= Enterprise master patient index =

Patient database used by healthcare organizations

An enterprise master patient index or enterprise-wide master patient index (EMPI) is a patient database used by healthcare organizations to maintain accurate medical data across its various departments. Patients are assigned a unique identifier, so they are represented only once across all the organization's systems. Patient data can include name; gender; date of birth; race and ethnicity; social security number; current address and contact information; insurance information; current diagnoses; and most recent date of hospital admission and discharge (if applicable).

EMPIs are intended to ensure patient data is correct and consistent throughout the organization regardless of which system is being updated. Non-healthcare organizations also face similar issues maintaining customer records across different departments.

Many software vendors use the terms EMPI and MPI (master patient index) synonymously, because an MPI is only workable if it is used by all software applications across an entire enterprise; that is, "master" implies enterprise-wide scope.

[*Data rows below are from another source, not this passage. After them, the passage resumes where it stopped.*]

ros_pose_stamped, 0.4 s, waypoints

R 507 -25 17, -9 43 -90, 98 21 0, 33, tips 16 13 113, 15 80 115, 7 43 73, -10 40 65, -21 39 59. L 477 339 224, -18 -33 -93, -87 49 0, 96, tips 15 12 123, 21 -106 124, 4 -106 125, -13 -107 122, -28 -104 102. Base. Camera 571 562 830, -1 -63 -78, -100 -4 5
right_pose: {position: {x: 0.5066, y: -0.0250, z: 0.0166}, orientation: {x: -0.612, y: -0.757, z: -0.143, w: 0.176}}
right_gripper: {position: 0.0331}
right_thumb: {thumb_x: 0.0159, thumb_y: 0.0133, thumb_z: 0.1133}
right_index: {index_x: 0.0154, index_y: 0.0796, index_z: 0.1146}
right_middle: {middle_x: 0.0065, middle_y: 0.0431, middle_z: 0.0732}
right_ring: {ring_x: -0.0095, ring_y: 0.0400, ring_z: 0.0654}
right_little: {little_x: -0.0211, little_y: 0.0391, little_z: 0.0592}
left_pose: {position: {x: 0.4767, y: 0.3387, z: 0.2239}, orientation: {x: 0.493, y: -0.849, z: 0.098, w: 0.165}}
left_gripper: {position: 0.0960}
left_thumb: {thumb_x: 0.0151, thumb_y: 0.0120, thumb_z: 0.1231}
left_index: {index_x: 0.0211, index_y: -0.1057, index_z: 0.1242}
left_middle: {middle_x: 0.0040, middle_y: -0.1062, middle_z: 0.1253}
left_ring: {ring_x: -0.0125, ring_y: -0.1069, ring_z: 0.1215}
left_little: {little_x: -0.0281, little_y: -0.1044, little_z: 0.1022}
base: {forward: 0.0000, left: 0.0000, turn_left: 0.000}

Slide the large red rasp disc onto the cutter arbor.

EMPIs use match engines along with the technique of referential matching to more easily identify duplicate patient records.

== Overview ==
In computing, an enterprise[-wide] master patient index is a form of customer data integration (CDI) specific to the healthcare industry. Healthcare organizations and groups use EMPI to identify, match, merge, de-duplicate, and cleanse patient records to create a master index that may be used to obtain a complete and single view of a patient. The EMPI will create a unique identifier for each patient and maintain a mapping to the identifiers used in each records' respective system.

An EMPI will typically provide an application programming interface (API) for searching and querying the index to find patients and the pointers to their identifiers and records in the respective systems. It may also store some subset of the attributes for the patient so that it may be queried as an authoritative source of the "single most accurate record" or "source of truth" for the patient. Registration or other practice management applications may interact with the index when admitting new patients to have the single best record from the start, or may have the records indexed at a later time.

An EMPI may additionally work with or include enterprise application integration (EAI) capabilities to update the originating source systems of the patient records with the cleansed and authoritative data.

Even the best tuned EMPI will not be 100% accurate. Thus an EMPI will provide a data stewardship interface for reviewing the match engine results, handling records for which the engine does not definitively determine a match or not. This interface will provide for performing search, merge, unmerge, edit and numerous other operations. This interface may also be used to monitor the performance of the match engine and perform periodic audits on the quality of the data.

EMPI can be used by organizations such as hospitals, medical centers, outpatient clinics, physician offices and rehabilitation facilities.

===Match engine===
A component of an EMPI is the match engine, the method by which different records can be identified as being for the same patient. A match engine may be deterministic, probabilistic, or naturalistic. The match engine must be configured and tuned for each implementation to minimize false matches and unmatches. The accuracy and performance of the match engine are a big factor in determining the value and ROI for an EMPI solution.

The attributes a match engine is configured to use can typically include name, date of birth, sex, social security number, and address. The match engine must be able to give consideration to data challenges such as typos, misspellings, transpositions and aliases.

====Referential matching====
Referential matching involves taking third party patient demographic data containing unique identifiers and using it to better match patient records. Rather than compare incomplete records with each other to try to match them, the organization would compare each incomplete record with a more comprehensive referential database. This works across multiple organizations as long as they all use the same referential list of demographic data formatted the same way. Putting the EMPI on the cloud is one technique to ensure uniformity of the match engine. In 2018, Pennsylvania-based NGO The Pew Charitable Trusts identified referential matching using third party patient data as a good way to improve patient matching.

== Key benefits ==
Correctly matching patient records from disparate systems and different organizations provides a more complete view of a patient. Additional benefits include:
- Better patient care can be provided.
- Improved customer service can be offered.
- In emergency or other critical care situations, medical staff can be more confident that they know medical conditions or other information that would be critical to providing proper care.
- Historical care related information can be obtained from across organizations.